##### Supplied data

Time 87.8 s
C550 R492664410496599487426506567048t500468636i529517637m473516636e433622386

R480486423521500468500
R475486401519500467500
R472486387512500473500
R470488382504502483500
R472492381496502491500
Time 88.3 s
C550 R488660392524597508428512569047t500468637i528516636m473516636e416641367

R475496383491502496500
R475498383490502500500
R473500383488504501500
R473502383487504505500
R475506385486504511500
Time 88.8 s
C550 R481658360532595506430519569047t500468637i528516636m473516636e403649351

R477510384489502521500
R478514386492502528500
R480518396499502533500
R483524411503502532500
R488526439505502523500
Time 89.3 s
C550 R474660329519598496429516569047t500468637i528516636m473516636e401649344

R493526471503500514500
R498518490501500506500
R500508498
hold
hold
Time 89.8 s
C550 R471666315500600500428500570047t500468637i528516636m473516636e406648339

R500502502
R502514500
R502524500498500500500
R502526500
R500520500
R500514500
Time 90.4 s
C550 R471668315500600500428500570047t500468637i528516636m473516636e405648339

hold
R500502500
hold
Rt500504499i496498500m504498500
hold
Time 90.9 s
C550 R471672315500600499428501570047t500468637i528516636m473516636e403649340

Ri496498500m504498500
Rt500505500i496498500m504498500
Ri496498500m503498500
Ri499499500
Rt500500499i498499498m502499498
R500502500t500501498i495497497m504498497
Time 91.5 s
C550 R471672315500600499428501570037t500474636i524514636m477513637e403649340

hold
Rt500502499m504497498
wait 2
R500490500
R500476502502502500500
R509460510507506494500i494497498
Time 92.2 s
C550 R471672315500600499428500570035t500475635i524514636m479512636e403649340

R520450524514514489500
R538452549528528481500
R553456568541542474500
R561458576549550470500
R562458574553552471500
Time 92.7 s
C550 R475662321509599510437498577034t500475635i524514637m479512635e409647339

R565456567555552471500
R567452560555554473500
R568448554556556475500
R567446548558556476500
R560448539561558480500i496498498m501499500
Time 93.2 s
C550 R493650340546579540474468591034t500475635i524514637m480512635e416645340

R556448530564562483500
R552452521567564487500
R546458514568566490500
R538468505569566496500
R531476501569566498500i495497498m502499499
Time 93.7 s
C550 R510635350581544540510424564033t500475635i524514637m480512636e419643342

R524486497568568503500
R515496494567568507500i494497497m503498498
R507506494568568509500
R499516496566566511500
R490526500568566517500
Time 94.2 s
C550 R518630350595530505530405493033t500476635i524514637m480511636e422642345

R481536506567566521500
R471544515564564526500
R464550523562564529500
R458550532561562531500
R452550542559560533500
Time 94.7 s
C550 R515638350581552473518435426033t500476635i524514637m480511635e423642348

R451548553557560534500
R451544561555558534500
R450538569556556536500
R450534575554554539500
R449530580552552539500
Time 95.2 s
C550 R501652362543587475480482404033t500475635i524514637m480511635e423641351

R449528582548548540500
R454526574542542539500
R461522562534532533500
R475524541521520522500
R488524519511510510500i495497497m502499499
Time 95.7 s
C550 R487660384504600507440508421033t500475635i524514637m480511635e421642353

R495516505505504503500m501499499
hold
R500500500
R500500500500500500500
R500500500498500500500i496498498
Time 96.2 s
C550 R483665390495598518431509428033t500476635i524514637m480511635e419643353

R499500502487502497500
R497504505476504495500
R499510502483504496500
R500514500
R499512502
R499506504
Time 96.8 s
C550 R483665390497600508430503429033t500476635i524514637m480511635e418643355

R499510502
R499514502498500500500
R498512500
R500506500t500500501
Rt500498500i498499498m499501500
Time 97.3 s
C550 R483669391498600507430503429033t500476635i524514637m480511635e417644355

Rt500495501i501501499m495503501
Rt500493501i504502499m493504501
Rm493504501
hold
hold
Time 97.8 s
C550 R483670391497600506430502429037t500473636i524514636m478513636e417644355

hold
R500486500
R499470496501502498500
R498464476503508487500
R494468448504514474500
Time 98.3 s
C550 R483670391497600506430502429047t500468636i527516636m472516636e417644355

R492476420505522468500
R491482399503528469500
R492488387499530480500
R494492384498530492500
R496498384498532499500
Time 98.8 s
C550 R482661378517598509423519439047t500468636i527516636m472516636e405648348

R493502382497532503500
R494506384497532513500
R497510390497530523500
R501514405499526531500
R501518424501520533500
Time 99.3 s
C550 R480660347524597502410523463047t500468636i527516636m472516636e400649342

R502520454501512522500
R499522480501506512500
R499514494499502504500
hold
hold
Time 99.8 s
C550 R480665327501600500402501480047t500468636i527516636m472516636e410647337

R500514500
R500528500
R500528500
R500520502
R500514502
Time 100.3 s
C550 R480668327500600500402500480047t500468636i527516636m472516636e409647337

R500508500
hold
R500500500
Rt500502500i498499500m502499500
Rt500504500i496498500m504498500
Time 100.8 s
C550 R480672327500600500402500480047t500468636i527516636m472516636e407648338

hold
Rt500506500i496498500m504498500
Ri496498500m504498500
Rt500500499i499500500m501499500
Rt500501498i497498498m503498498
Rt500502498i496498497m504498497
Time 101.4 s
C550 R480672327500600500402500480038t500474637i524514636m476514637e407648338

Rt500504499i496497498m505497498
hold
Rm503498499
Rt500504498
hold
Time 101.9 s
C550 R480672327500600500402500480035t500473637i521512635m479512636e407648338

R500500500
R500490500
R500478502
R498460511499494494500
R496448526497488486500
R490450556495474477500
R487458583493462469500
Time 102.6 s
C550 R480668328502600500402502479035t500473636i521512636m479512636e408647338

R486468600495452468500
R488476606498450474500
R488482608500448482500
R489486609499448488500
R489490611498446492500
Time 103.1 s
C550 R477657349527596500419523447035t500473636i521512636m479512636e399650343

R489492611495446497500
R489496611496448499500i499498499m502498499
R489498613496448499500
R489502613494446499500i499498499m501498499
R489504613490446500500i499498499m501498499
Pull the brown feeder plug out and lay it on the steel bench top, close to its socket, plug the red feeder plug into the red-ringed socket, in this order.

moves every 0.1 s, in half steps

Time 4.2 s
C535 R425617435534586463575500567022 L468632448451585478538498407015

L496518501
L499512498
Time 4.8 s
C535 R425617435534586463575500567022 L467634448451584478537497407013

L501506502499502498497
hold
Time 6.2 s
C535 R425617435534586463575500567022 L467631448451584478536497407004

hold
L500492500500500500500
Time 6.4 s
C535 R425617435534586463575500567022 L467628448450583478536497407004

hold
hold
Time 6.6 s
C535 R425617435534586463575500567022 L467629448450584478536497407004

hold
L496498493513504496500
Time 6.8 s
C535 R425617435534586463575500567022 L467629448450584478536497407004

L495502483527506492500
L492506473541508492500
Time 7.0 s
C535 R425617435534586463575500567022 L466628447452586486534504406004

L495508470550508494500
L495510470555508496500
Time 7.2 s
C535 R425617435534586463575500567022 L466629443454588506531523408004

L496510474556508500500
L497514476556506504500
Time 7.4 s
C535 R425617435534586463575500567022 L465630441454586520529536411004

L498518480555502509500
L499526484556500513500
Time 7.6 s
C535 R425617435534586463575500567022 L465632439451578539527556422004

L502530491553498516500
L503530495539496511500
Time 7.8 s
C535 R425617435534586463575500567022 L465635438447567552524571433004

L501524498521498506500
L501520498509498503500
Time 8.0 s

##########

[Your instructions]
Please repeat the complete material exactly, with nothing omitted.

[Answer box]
Time 87.8 s
C550 R492664410496599487426506567048t500468636i529517637m473516636e433622386

R480486423521500468500
R475486401519500467500
R472486387512500473500
R470488382504502483500
R472492381496502491500
Time 88.3 s
C550 R488660392524597508428512569047t500468637i528516636m473516636e416641367

R475496383491502496500
R475498383490502500500
R473500383488504501500
R473502383487504505500
R475506385486504511500
Time 88.8 s
C550 R481658360532595506430519569047t500468637i528516636m473516636e403649351

R477510384489502521500
R478514386492502528500
R480518396499502533500
R483524411503502532500
R488526439505502523500
Time 89.3 s
C550 R474660329519598496429516569047t500468637i528516636m473516636e401649344

R493526471503500514500
R498518490501500506500
R500508498
hold
hold
Time 89.8 s
C550 R471666315500600500428500570047t500468637i528516636m473516636e406648339

R500502502
R502514500
R502524500498500500500
R502526500
R500520500
R500514500
Time 90.4 s
C550 R471668315500600500428500570047t500468637i528516636m473516636e405648339

hold
R500502500
hold
Rt500504499i496498500m504498500
hold
Time 90.9 s
C550 R471672315500600499428501570047t500468637i528516636m473516636e403649340

Ri496498500m504498500
Rt500505500i496498500m504498500
Ri496498500m503498500
Ri499499500
Rt500500499i498499498m502499498
R500502500t500501498i495497497m504498497
Time 91.5 s
C550 R471672315500600499428501570037t500474636i524514636m477513637e403649340

hold
Rt500502499m504497498
wait 2
R500490500
R500476502502502500500
R509460510507506494500i494497498
Time 92.2 s
C550 R471672315500600499428500570035t500475635i524514636m479512636e403649340

R520450524514514489500
R538452549528528481500
R553456568541542474500
R561458576549550470500
R562458574553552471500
Time 92.7 s
C550 R475662321509599510437498577034t500475635i524514637m479512635e409647339

R565456567555552471500
R567452560555554473500
R568448554556556475500
R567446548558556476500
R560448539561558480500i496498498m501499500
Time 93.2 s
C550 R493650340546579540474468591034t500475635i524514637m480512635e416645340

R556448530564562483500
R552452521567564487500
R546458514568566490500
R538468505569566496500
R531476501569566498500i495497498m502499499
Time 93.7 s
C550 R510635350581544540510424564033t500475635i524514637m480512636e419643342

R524486497568568503500
R515496494567568507500i494497497m503498498
R507506494568568509500
R499516496566566511500
R490526500568566517500
Time 94.2 s
C550 R518630350595530505530405493033t500476635i524514637m480511636e422642345

R481536506567566521500
R471544515564564526500
R464550523562564529500
R458550532561562531500
R452550542559560533500
Time 94.7 s
C550 R515638350581552473518435426033t500476635i524514637m480511635e423642348

R451548553557560534500
R451544561555558534500
R450538569556556536500
R450534575554554539500
R449530580552552539500
Time 95.2 s
C550 R501652362543587475480482404033t500475635i524514637m480511635e423641351

R449528582548548540500
R454526574542542539500
R461522562534532533500
R475524541521520522500
R488524519511510510500i495497497m502499499
Time 95.7 s
C550 R487660384504600507440508421033t500475635i524514637m480511635e421642353

R495516505505504503500m501499499
hold
R500500500
R500500500500500500500
R500500500498500500500i496498498
Time 96.2 s
C550 R483665390495598518431509428033t500476635i524514637m480511635e419643353

R499500502487502497500
R497504505476504495500
R499510502483504496500
R500514500
R499512502
R499506504
Time 96.8 s
C550 R483665390497600508430503429033t500476635i524514637m480511635e418643355

R499510502
R499514502498500500500
R498512500
R500506500t500500501
Rt500498500i498499498m499501500
Time 97.3 s
C550 R483669391498600507430503429033t500476635i524514637m480511635e417644355

Rt500495501i501501499m495503501
Rt500493501i504502499m493504501
Rm493504501
hold
hold
Time 97.8 s
C550 R483670391497600506430502429037t500473636i524514636m478513636e417644355

hold
R500486500
R499470496501502498500
R498464476503508487500
R494468448504514474500
Time 98.3 s
C550 R483670391497600506430502429047t500468636i527516636m472516636e417644355

R492476420505522468500
R491482399503528469500
R492488387499530480500
R494492384498530492500
R496498384498532499500
Time 98.8 s
C550 R482661378517598509423519439047t500468636i527516636m472516636e405648348

R493502382497532503500
R494506384497532513500
R497510390497530523500
R501514405499526531500
R501518424501520533500
Time 99.3 s
C550 R480660347524597502410523463047t500468636i527516636m472516636e400649342

R502520454501512522500
R499522480501506512500
R499514494499502504500
hold
hold
Time 99.8 s
C550 R480665327501600500402501480047t500468636i527516636m472516636e410647337

R500514500
R500528500
R500528500
R500520502
R500514502
Time 100.3 s
C550 R480668327500600500402500480047t500468636i527516636m472516636e409647337

R500508500
hold
R500500500
Rt500502500i498499500m502499500
Rt500504500i496498500m504498500
Time 100.8 s
C550 R480672327500600500402500480047t500468636i527516636m472516636e407648338

hold
Rt500506500i496498500m504498500
Ri496498500m504498500
Rt500500499i499500500m501499500
Rt500501498i497498498m503498498
Rt500502498i496498497m504498497
Time 101.4 s
C550 R480672327500600500402500480038t500474637i524514636m476514637e407648338

Rt500504499i496497498m505497498
hold
Rm503498499
Rt500504498
hold
Time 101.9 s
C550 R480672327500600500402500480035t500473637i521512635m479512636e407648338

R500500500
R500490500
R500478502
R498460511499494494500
R496448526497488486500
R490450556495474477500
R487458583493462469500
Time 102.6 s
C550 R480668328502600500402502479035t500473636i521512636m479512636e408647338

R486468600495452468500
R488476606498450474500
R488482608500448482500
R489486609499448488500
R489490611498446492500
Time 103.1 s
C550 R477657349527596500419523447035t500473636i521512636m479512636e399650343

R489492611495446497500
R489496611496448499500i499498499m502498499
R489498613496448499500
R489502613494446499500i499498499m501498499
R489504613490446500500i499498499m501498499
Pull the brown feeder plug out and lay it on the steel bench top, close to its socket, plug the red feeder plug into the red-ringed socket, in this order.

moves every 0.1 s, in half steps

Time 4.2 s
C535 R425617435534586463575500567022 L468632448451585478538498407015

L496518501
L499512498
Time 4.8 s
C535 R425617435534586463575500567022 L467634448451584478537497407013

L501506502499502498497
hold
Time 6.2 s
C535 R425617435534586463575500567022 L467631448451584478536497407004

hold
L500492500500500500500
Time 6.4 s
C535 R425617435534586463575500567022 L467628448450583478536497407004

hold
hold
Time 6.6 s
C535 R425617435534586463575500567022 L467629448450584478536497407004

hold
L496498493513504496500
Time 6.8 s
C535 R425617435534586463575500567022 L467629448450584478536497407004

L495502483527506492500
L492506473541508492500
Time 7.0 s
C535 R425617435534586463575500567022 L466628447452586486534504406004

L495508470550508494500
L495510470555508496500
Time 7.2 s
C535 R425617435534586463575500567022 L466629443454588506531523408004

L496510474556508500500
L497514476556506504500
Time 7.4 s
C535 R425617435534586463575500567022 L465630441454586520529536411004

L498518480555502509500
L499526484556500513500
Time 7.6 s
C535 R425617435534586463575500567022 L465632439451578539527556422004

L502530491553498516500
L503530495539496511500
Time 7.8 s
C535 R425617435534586463575500567022 L465635438447567552524571433004

L501524498521498506500
L501520498509498503500
Time 8.0 s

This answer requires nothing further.